困ったことに、製薬会社が偉い教授の意見として化けたり、疑問を差し込む余地のないと考えてしまうきれいな御本となってたりすることがあるから、油断ならないのである。
ガイドラインというのも、果たして正しいのかというとかなり疑問が残るわけだが、製薬会社スポンサーの臨床トライアルがこのガイドライン順守性(adherence)に悪影響を与え、治療パターンや薬剤の好みに影響を与えるか・・・という問題とのこと
Andersenらは、観察研究にて、トライアルに毒されてない医師と、製薬会社スポンサーのトライアルを行っている医師を喘息治療で比較。医師の国際喘息治療推奨へのadherenceと薬剤選択を評価しているが、ガイドライン順守性には問題がないようである。・・・ただ、薬剤選択には当然影響をもたらす。
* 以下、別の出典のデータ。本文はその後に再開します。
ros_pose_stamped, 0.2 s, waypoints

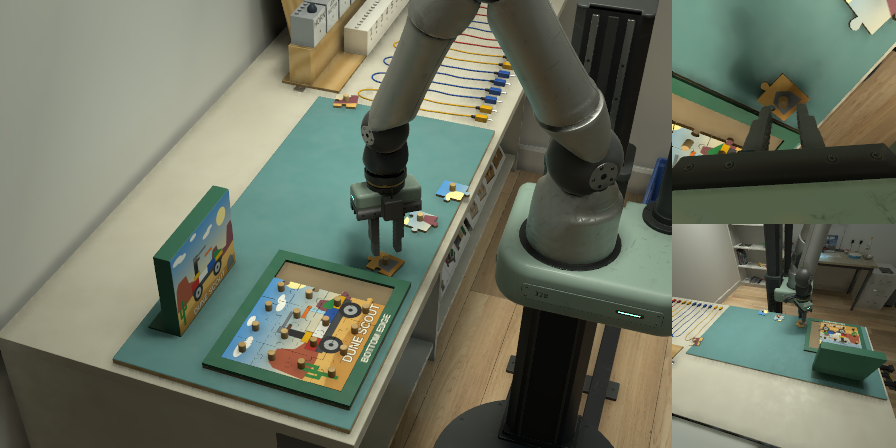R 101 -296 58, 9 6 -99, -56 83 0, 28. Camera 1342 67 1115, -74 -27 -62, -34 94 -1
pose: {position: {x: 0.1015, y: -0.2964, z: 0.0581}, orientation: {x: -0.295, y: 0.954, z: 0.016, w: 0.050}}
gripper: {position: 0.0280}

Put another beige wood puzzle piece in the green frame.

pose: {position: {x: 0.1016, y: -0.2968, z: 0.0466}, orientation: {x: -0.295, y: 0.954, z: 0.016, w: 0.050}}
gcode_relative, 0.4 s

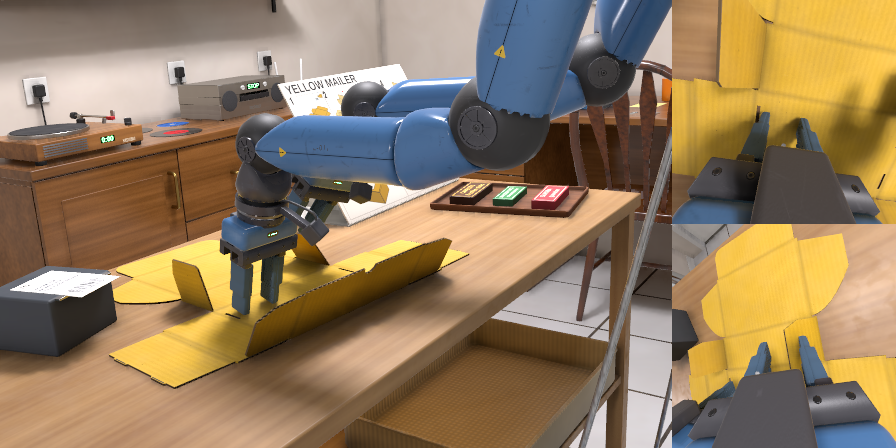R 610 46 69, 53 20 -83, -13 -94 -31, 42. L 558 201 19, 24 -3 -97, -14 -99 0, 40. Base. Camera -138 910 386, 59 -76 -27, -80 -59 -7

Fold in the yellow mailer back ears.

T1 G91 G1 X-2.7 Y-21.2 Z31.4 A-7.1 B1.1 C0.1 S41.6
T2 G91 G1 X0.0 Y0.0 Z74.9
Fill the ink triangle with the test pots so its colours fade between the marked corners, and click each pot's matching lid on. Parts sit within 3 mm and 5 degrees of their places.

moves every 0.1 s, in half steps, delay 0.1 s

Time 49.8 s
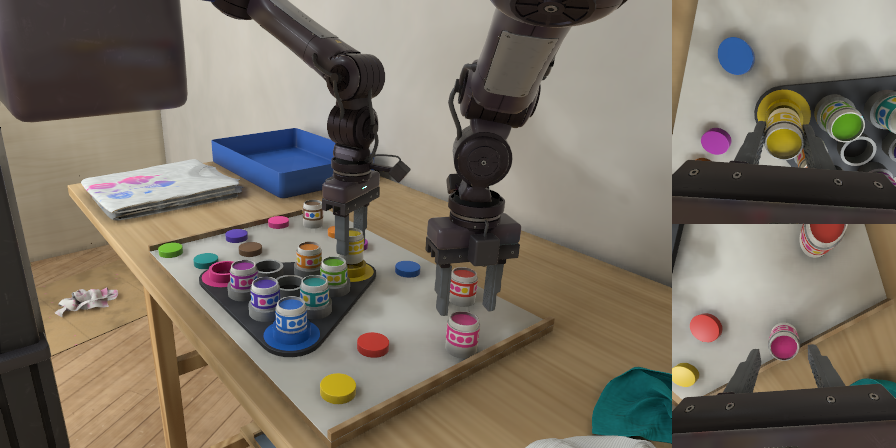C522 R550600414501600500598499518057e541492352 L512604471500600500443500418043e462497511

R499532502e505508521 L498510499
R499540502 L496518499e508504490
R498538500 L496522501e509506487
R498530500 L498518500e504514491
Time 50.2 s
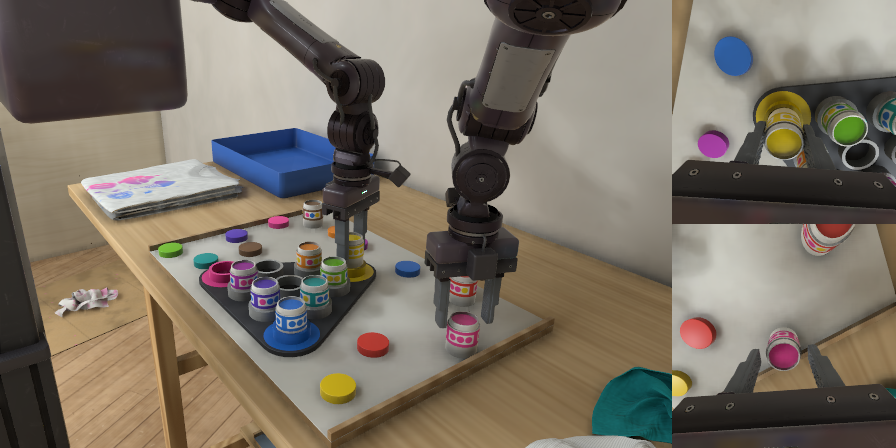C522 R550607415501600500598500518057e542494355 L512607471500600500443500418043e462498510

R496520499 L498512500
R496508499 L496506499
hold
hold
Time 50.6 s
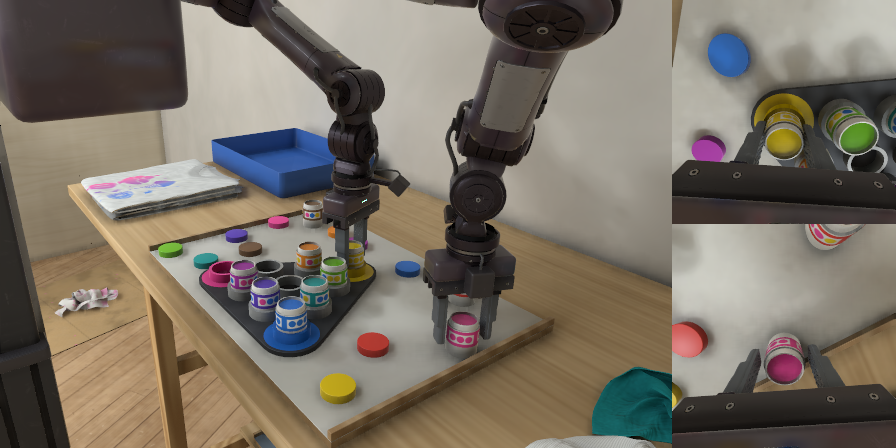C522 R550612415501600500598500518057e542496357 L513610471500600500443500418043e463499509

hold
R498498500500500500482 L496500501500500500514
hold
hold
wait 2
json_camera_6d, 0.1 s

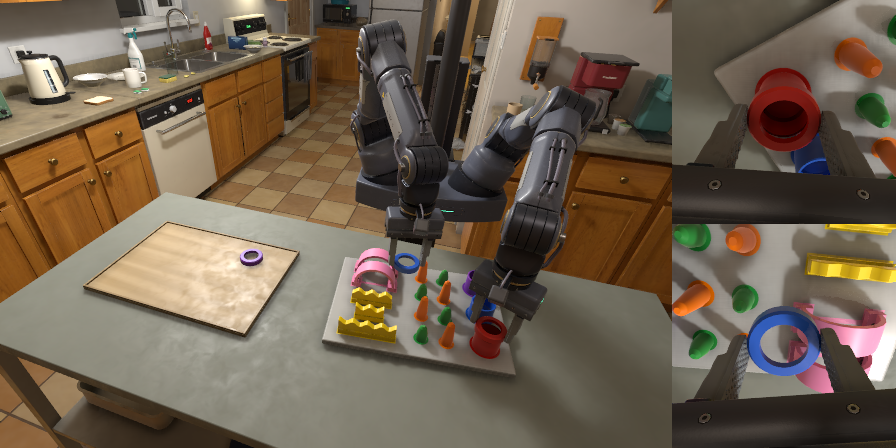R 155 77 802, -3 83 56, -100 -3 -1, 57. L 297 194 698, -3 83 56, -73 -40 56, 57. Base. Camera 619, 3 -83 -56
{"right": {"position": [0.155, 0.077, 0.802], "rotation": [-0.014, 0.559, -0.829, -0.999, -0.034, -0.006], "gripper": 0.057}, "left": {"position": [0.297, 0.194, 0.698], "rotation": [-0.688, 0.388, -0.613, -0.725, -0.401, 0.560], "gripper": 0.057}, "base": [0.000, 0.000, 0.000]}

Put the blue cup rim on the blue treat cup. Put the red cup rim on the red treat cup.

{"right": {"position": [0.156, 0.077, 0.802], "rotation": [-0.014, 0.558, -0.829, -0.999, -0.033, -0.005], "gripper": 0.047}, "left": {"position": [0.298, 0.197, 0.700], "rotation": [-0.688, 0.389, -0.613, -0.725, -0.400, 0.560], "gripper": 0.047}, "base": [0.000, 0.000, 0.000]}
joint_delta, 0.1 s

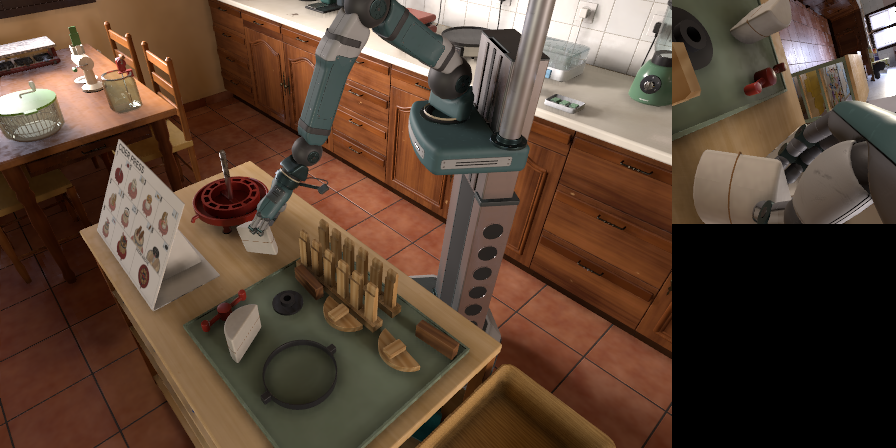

How Conducting a Clinical Trial Affects Physicians' Guideline Adherence and Drug Preferences
JAMA. 2006;295:2759-2764.
喘息治療ガイドラインのadherenceに関して、トライアル施行医師と対照医師では相違がなかった。
しかし、トライアル施行医師は対照群より会社の薬剤を使う傾向がある。
ICS使用患者の比率はトライアル施行医師68.5%、対照で59.1%
ガイドライン順守:OR(2年):1.00 95%CI 0.84-1.19
トライアル施行医師に於いて、喘息治療の処方量は、対照群より増加(6.7%; 95% CI, 3.0%-11.7%)
治験会社のICS投与を好む傾向(OR 1.26 95%CI 1.04-1.54)があり、その会社の他の喘息治療処方も増加する。
Editorialでは、エビデンスベースのガイドラインへの医師の順守性は、良好で、問題はないが、ノルウェーよりUKで4倍サイアザイドの処方が多く、逆に、ノルウェーではβ遮断剤が4倍多いなど国家間の相違はその国の製薬会社の営業努力によるということになるのかもしれないとの事例も紹介。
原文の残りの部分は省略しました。